Я, как Гудини-фокусник,
на уши твои, мол бинт,
спагетти и макароны,
вермишель и иную лапшу
намотаю хоть целые тонны.
Ты хавай, я не спешу...
А в общем
на долготе Антиохии,
на широте Майнца
живут человеки не охая
и не особо маются.
И я, не особо трезвый
гуляю ферзЁм, (или фЕрзем),
по широте, по долготе, по диагонали,
по грядущему и по минувшему,
и, поминай как звали...
IV
P.S.
Ёрш Бодунович по утрам
приходит к нам,
приходит сам.
Незваный гость,
как в горле кость –
Ёрш Бодунович Лось.
Он злой уродливый старик,
отставник, подполкан.
Вставная челюсть и парик,
и в кармане стакан.
Он закадычный, вечный враг.
Каждый шаг, как пятак,
чеканит он, чтоб guten tag,
в будний день, в выходной.
По мостовой, по мостовой
к нам домой, к вам домой...
И вот в дверном проёме он
вдруг возник – Ё Бэ Лось.
Так выпьем же, друзья за то,
чтоб пилось без негось.
Ча-ча-ча.
Примечания
1 - Формула №1 – С2Н5ОН.
2 - Кто такие хроники, полагаю, объяснять не нужно. Анабасис суть есть поход, если верить Ксенофонту и Арриану, а тому кто кирял хоть раз объяснять, что такое кир не нужно, а кто не кирял бессмысленно.
3 - Spiritus Domini можно перевести как Дух Божий, а можно и как спирт Божий.
4 - Цитата из песни Л. Денца “Occhi turchini” на слова Р. Пальяра. “Occhi turchini, color del mare...” – с итальянского: очи турчанок цвета моря.
5 - Цитата из песни А. Вертинского “Над розовым морем” на слова Г. Иванова.
6 - Здесь и далее приводится долгота и широта Харькова.
7 - Одно из главных синтоистких божеств (ками). Обучил людей искусству выращивания деревьев.
8 - Слово с маленькой буквы – просто слово. С большой, как в евангелии от Иоанна, – Бог. К тому же поскольку Бог триедин, то и множественное число здесь вполне уместно.
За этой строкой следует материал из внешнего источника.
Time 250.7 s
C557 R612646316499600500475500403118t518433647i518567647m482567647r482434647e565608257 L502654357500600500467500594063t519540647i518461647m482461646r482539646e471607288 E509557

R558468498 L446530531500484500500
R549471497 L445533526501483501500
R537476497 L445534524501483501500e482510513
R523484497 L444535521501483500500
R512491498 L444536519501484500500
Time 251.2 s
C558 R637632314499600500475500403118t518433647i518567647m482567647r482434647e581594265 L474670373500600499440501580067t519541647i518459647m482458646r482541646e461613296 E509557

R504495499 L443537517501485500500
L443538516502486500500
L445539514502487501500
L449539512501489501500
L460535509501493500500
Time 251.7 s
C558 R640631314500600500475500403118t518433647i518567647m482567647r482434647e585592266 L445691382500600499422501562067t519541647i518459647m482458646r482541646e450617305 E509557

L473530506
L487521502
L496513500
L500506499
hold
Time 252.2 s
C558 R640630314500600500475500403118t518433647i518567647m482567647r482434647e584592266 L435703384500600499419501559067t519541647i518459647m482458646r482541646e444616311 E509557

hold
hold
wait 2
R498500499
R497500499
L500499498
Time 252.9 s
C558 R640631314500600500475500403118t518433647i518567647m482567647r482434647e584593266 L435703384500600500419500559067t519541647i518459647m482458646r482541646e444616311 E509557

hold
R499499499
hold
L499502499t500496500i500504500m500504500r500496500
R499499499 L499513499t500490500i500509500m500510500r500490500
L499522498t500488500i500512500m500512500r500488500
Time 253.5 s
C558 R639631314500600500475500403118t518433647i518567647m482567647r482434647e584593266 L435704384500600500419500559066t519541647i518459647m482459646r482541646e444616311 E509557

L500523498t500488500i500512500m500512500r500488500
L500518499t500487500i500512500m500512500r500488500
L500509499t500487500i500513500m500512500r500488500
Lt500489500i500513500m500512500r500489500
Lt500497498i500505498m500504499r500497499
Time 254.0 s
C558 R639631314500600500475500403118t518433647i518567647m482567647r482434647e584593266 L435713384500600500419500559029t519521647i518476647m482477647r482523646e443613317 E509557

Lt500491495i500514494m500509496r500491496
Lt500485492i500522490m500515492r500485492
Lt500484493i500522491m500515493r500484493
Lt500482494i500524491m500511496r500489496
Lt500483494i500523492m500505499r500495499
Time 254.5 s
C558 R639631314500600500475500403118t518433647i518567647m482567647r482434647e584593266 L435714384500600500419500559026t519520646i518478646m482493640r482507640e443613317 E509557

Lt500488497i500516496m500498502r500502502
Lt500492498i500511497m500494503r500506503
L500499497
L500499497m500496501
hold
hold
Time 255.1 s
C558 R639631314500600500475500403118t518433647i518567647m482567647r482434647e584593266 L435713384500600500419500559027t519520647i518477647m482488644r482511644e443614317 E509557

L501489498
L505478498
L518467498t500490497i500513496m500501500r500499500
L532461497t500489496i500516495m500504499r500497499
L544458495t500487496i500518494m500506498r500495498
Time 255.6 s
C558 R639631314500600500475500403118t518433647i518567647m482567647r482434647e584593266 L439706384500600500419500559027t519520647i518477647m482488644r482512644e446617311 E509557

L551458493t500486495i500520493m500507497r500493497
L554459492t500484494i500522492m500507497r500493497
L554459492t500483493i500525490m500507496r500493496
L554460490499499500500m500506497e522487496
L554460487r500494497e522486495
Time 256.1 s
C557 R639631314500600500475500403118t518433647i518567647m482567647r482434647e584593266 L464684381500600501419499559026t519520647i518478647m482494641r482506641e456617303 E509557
9 - В День Харькова, 23 августа н. ст., Православная Церковь отмечает память священномученика, архидиакона папы Римского Сикста, Лаврентия Римского. Так же в этот день отмечается память Блаженного Лаврентия, Калужского чудотворца, подвизавшегося в юродстве в ХVІ веке. Святые мощи его пребывали прежде в его Лаврентиевском Монастыре в Калуге.